CI pipeline times out during eval	Full eval suite runs against entire dataset on every commit.	Implement tiered eval: fast smoke tests on PR, full suite on merge to main.
Judge model agrees with itself (self-bias)	Same model used for generation and judging.	Use a different model family for judging or implement cross-model consensus.
Eval scores plateau despite agent improvements	Benchmark saturation — test cases are too easy.	Refresh dataset with adversarial examples targeting known failure modes.
Trajectory eval misses semantic equivalence	Step comparison uses exact string matching.	Use semantic similarity (cosine $\ge 0.85$) for step-level comparison instead.

Complete Evaluation Pipeline Scenario

Below is a typical end-to-end evaluation execution for a code-generation agent:

[PR Opened] ──► CI Trigger fires
                    │
[Stage 1] ──► Load 50-case smoke test dataset ──► Run agent on all cases
                                                        │
[Stage 2] ──► Route: 30 exec-based (pass@1) + 20 judge-based (correctness)
                    │                                    │
[Stage 3] ──► pass@1 = 0.83 (baseline: 0.81)    judge_mean = 4.2/5 (baseline: 4.1/5)
                    │                                    │
[Stage 4] ──► Paired t-test: p=0.23 (not significant)   p=0.34 (not significant)
                    │
[Stage 5] ──► Verdict: PASS ──► Merge allowed ──► Full eval queued on main branch

Rules and Guidelines

Rule 1: Never evaluate agent outputs with a single sample. All eval dimensions must use $N \ge 5$ samples with reported confidence intervals.
Rule 2: LLM-as-judge prompts must include explicit scoring rubrics with level definitions (e.g., 1=incorrect, 3=partially correct, 5=fully correct).
Rule 3: Trajectory evaluations must score both the correctness of individual steps AND the optimality of the overall path.
Rule 4: Eval datasets must be versioned using content hashes and must never be modified in-place.
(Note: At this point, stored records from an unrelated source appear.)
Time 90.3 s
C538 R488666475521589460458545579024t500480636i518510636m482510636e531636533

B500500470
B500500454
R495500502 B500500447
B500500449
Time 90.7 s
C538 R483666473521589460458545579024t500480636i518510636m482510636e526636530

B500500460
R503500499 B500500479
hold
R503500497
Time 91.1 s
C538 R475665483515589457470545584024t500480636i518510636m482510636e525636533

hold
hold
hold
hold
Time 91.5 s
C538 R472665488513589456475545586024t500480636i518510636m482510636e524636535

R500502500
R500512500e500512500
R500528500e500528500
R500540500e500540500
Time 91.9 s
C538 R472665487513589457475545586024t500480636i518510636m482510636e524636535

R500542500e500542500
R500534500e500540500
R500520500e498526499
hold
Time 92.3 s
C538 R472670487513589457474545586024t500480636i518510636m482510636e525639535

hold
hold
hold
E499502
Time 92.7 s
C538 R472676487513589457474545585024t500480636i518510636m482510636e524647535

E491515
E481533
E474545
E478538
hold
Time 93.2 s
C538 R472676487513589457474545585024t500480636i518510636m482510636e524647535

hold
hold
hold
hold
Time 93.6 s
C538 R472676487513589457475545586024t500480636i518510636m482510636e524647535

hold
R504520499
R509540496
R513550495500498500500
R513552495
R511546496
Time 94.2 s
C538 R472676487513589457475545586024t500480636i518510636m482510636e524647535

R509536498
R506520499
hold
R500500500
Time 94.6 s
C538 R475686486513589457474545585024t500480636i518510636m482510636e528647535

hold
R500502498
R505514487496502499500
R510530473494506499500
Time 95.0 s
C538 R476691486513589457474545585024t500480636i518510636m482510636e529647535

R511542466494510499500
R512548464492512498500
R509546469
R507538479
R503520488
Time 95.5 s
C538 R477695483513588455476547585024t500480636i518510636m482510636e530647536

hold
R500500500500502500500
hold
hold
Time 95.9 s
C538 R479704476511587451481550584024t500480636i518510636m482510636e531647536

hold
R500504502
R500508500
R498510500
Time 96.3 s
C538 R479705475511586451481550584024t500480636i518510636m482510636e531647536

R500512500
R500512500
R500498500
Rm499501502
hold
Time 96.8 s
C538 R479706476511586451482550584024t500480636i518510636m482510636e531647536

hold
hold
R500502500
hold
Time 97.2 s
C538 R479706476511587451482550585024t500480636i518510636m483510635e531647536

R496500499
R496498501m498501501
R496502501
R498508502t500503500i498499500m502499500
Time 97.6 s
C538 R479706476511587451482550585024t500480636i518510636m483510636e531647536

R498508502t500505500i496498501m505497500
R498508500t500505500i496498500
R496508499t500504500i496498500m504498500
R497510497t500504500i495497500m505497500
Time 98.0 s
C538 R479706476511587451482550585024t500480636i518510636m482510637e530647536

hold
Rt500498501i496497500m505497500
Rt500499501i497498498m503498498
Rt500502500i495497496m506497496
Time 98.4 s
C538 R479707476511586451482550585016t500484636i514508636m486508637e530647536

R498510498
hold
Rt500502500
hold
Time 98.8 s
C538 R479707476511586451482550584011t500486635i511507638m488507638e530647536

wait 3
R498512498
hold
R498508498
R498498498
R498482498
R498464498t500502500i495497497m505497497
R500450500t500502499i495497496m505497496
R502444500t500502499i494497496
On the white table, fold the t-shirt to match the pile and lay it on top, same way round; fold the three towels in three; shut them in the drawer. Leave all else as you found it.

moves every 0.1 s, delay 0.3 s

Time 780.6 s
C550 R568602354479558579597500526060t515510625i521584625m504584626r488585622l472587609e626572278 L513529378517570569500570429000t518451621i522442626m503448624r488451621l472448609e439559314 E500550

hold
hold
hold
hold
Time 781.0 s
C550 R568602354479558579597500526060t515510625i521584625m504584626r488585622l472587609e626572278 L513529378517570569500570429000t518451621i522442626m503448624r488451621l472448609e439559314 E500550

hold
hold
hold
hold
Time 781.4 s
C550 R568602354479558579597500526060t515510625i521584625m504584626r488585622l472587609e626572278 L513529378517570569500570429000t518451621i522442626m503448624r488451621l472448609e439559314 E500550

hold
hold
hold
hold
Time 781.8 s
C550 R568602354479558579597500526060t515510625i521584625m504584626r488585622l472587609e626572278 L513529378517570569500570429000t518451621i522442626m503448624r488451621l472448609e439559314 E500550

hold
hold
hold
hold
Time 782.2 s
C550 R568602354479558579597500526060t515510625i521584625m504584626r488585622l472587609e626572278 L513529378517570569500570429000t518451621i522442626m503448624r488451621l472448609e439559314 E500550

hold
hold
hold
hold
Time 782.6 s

Create new versions instead.
Rule 5: Regression detection must use family-wise error rate correction (Holm-Bonferroni) when testing across multiple dimensions simultaneously.

Reference Guides

Below are links to the reference guides detailing the algorithms, data schemas, code implementations, and integration patterns used in this evaluation testing framework:

trajectory-evaluation.md Covers step-by-step trajectory scoring algorithms, golden trajectory comparison, semantic step matching, and trajectory optimality metrics.
llm-as-judge-patterns.md Details LLM-as-judge architectures including pointwise scoring, pairwise comparison, reference-guided judging, consensus protocols, and calibration techniques.
verifier-agent-patterns.md Defines dedicated verification agent topologies, cross-model verification, execution-based verification, and multi-agent debate protocols.
cicd-eval-integration.md Provides CI/CD pipeline configurations for GitHub Actions, GitLab CI, and Jenkins with tiered eval stages, artifact management, and deployment gates.
regression-detection.md Outlines statistical regression detection methods, baseline management, effect size calculations, and alerting threshold configurations.
benchmark-design.md Explains benchmark dataset design principles, difficulty stratification, contamination prevention, and saturation detection algorithms.
hallucination-scoring.md Covers hallucination detection and scoring pipelines, claim extraction, source verification, faithfulness metrics, and severity classification.
eval-dataset-management.md Defines dataset versioning schemas, content-hash registries, stratified sampling strategies, and dataset refresh lifecycle management.

Handoff

For projects requiring prompt optimization before evaluation, hand off to context-engineering. For systems implementing architectural constraints on agent behavior, hand off to architectural-constraints. For agent failure recovery during evaluation runs, hand off to error-recovery.